I bought all my parts from thepihut.com to save on shipping and get all of it at the same time. There might be cheaper options out there to get those parts from.
- A Raspberry Pi Zero WH for 15 Euros — https://thepihut.com/collections/raspberry-pi/products/raspberry-pi-zero-wh-with-pre-soldered-header
- An LED Shim from Pimoroni for ~9 Euros — https://thepihut.com/products/led-shim
- (optional) Official Raspberry Pi power supply for ~9 Euros.This one is quiet handy since it come with several adapters for different countries, makes it perfect for those that travel with their racing gear — https://thepihut.com/collections/raspberry-pi-power-supplies/products/official-raspberry-pi-universal-power-supply
- (optional) A microSD card for the OS adds another 9 Euro — https://thepihut.com/collections/raspberry-pi-sd-cards-and-adapters/products/noobs-preinstalled-sd-card
Step 1: Setting up the hardware
The first step is actually the one I messed up a bit, I didn’t check what sort of HDMI port the Pi Zero has and ended up with a regular HDMI cable which does not fit in the mini HDMI port of the Pi. Since the SD card I bought had N00Bs pre-installed and not the OS directly I now had no way to setup the Pi without buying more hardware, something I wanted to avoid.
Flash an Operating System onto the SD card
A few minutes of searching online later I found this amazing guide by Mahesh Senniappan that explains the few simple steps of flashing an OS onto the SD card from another computer and how to setup the WiFi connection. I didn’t try method #1 from the guide since #2 seemed simpler to me and perfectly served my purpose.
I went for Raspbian Stretch Lite as the Operating System since we won’t need any GUI. You can download the latest release on the official website of Raspberry https://www.raspberrypi.org/downloads/raspbian/.
Once you have that setup, put the SD card into the card slot of the Raspberry Pi.
Install the LED Shim
Now, before turning it on, also install the LED Shim by simply sliding it onto the pins of your Pi, all the way to the bottom.
The hardware is now ready to go. Plug in the power supply and it will automatically start to boot (indicated by the green, blinking LED). Give it a few seconds to fully boot and then connect to it via SSH.
Getting the Pi’s IP address
Since we didn’t use a display to set the Pi up we now have no idea what it’s IP address is, the best way to get the address should be to check the list of connected devices in your router. How exactly that is done depends on your router. If your router does not have such a feature you will need to get your hands on a display though.
Step 2: Installing the LED Shim Python Library
We will be doing our coding in Python so it comes in fairly handy that the makers of the LED Shim provide a ready-to-go library for Python that gives us easy access to the LEDs. It also comes with some example files that you can use to test the LEDs.

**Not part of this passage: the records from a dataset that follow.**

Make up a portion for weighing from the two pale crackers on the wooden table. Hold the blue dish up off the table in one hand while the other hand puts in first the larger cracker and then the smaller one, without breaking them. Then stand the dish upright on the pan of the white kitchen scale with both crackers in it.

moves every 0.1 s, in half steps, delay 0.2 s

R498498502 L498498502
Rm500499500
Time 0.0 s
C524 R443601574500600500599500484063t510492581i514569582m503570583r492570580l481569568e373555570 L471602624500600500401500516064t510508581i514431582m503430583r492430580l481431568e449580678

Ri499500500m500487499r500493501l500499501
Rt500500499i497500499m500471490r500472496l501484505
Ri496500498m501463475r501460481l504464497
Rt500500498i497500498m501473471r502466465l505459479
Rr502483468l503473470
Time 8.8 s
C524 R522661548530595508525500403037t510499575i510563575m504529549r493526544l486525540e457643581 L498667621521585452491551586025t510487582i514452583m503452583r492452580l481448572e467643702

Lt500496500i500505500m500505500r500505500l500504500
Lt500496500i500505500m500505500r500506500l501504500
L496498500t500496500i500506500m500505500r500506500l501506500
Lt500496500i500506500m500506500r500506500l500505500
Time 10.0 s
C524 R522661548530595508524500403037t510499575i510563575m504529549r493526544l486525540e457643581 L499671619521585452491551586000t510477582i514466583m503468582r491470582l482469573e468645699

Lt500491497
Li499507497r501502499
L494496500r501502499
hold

[Picture/Video of a test file running]
If you want to use their installation script, you can run the following command after SSH’ing into your Pi and it will install everything you need:
curl https://get.pimoroni.com/ledshim | bashIf you prefer to install everything yourself you can follow the instructions for the manual installation from the readme file of the LED Shim Python Library.

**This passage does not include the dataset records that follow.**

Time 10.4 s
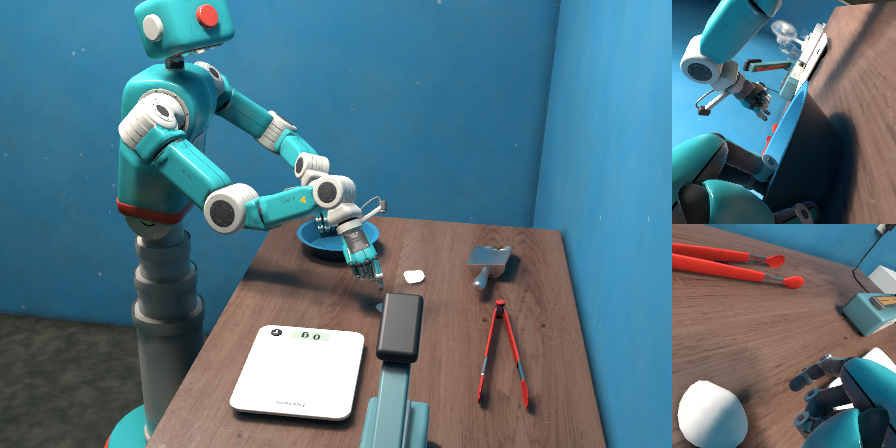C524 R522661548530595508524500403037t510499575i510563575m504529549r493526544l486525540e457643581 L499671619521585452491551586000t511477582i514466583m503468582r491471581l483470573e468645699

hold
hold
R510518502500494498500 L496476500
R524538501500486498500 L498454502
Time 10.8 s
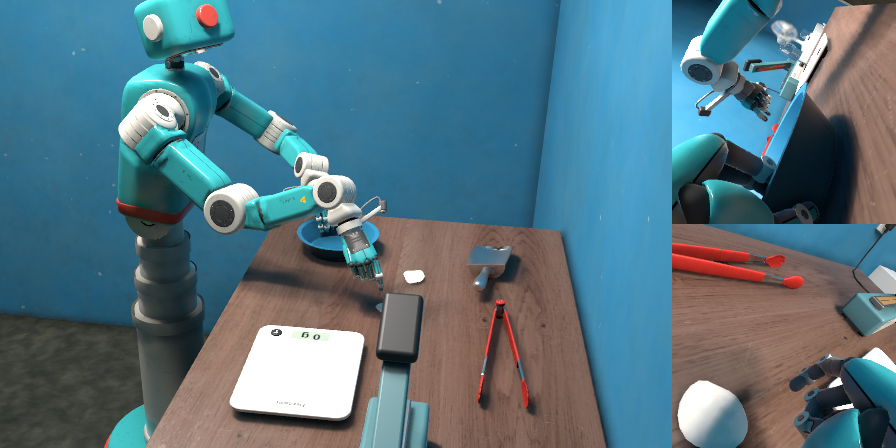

Step 3: Writing the code for F1 2018
Disclaimer: I am new to writing Python and only pieced together bits I found online for this one. For v1 of my device “it works” was the only real requirement and I haven’t focused much on any sort of code optimisation.
The Data Structures
Each UDP packet that F1 2018 is sending to our Pi has a set format, all the packets will consist of a header field + the fields of the specific type of information that is being sent (telemetry, lap times etc.). We only care about the car telemetry data but feel free to add support for any other sort of data that the game provides.
For our purpose we only need the value of the revLightsPercent field from the Car Telemetry Packet which we will use to calculate which LEDs we need to turn on. The below class is what we will use to decode the packet we will receive from the game and it will automatically set the values for each field to the correct value.
Since I am new to Python I adapted the work GuyAllard did for the 2017 version to build the data structure for the Car Telemetry Packet of F1 2018.
Turning the LEDs on and off
Now that we have the data structure ready, let’s build a little helper class that will turn the LEDs on and off based on the data we receive from the game.
The class has 4 functions, setLights which is the function we will be calling at the top-level, it has only one parameter, the revLightsPercent we receive.
It then calls the three other methods, getColorForPixel which helps us determine which color a specific LED needs to be set to (green, red or blue) and then the methods to either turn an LED on or off, creatively named turnPixelOn and turnPixelOff.
We will also add some caching into the mix to avoid having to set an LED to the same color if it is already on/off. This will be stored in pixelState.
Connecting all the code
We will need an entry point for our code, something that listens for data from the game and then passes it on to our RevLightController class. The code is fairly straightforward, we first create a socket using UDP which is the type of data we will receive and start listening for data using socket.bind.
The rest is simply an infinite loop that reads incoming data from the socket, parses it into our CarTelemetryPacket data structure and if the received packet is indeed a telemetry packet it passes the revLightsPercent value on to our helper class to do all the dirty work of setting the LEDs to their proper state.
Step 4: Time for action!
Now that all the code is written, let’s fire up our Python script and test it. Fire up the F1 game on your console/PC (I only tested this on the Xbox One) and start a Time Trial session with any car you want.
Setting up F1 2018 to send the data to our Pi
Once the session started, go into Settings > Telemetry Settings, set UDP Telemetry to On, Broadcast Mode to Off and enter the IP address of your Pi into the IP Address field. We will also set the Send Rate to 10Hz.
You can play around with the send rate a bit but I found that 10Hz worked best for me. Essentially this settings influences how often the game will send the data to the connected device.
Lastly, make sure that the Format is set to 2018.
Launching our UDP client on the Pi
While being connected to your Pi via SSH, switch to the folder in which you stored the server.py script and run it:
python server.pyIf everything worked according to plan, you should see the following output in the terminal:
starting up on <IP Address Of Your Pi> port 20777
Waiting for data...Our Rev Lights are now ready to receive data, so go start a flying lap in F1 and the LEDs should light up accordingly as you accelerate and turn back off when you shift up a gear or stop the car entirely.
For testing you can also simply stop on track, put the car into Neutral and accelerate gently and then heavier to see the transition from low RPM (green) to higher RPM (red) all the way to “shift up” (blue).
Where to go from here?
My plan is to build this into a little recording device that stores the telemetry information it receives from the game(s) so I can later analyze it (more on that comes in another post). As mentioned earlier, all games send way more information than just car telemetry, get creative!
Adding support for more games
As part of this post we only touched on F1 2018, I will be adding support for more games eventually. So far I have Assetto Corsa and Project Cars 2 support planned.
Putting the Rev Lights into a nice case and mount it on a wheel
I’m still looking for a good case to make this look a bit nicer, it is probably going to be the Adafruit RPi Zero case since it has a cut out for the GPIO pins.
Display other events (Safety Car, Flags etc.)
At least F1 2018 does send information about zones that are under yellow flags etc., if we reduce the number of LEDs used for the Rev Lights we can easily use some LEDs to flash in the color of the corresponding flag or even the DRS status.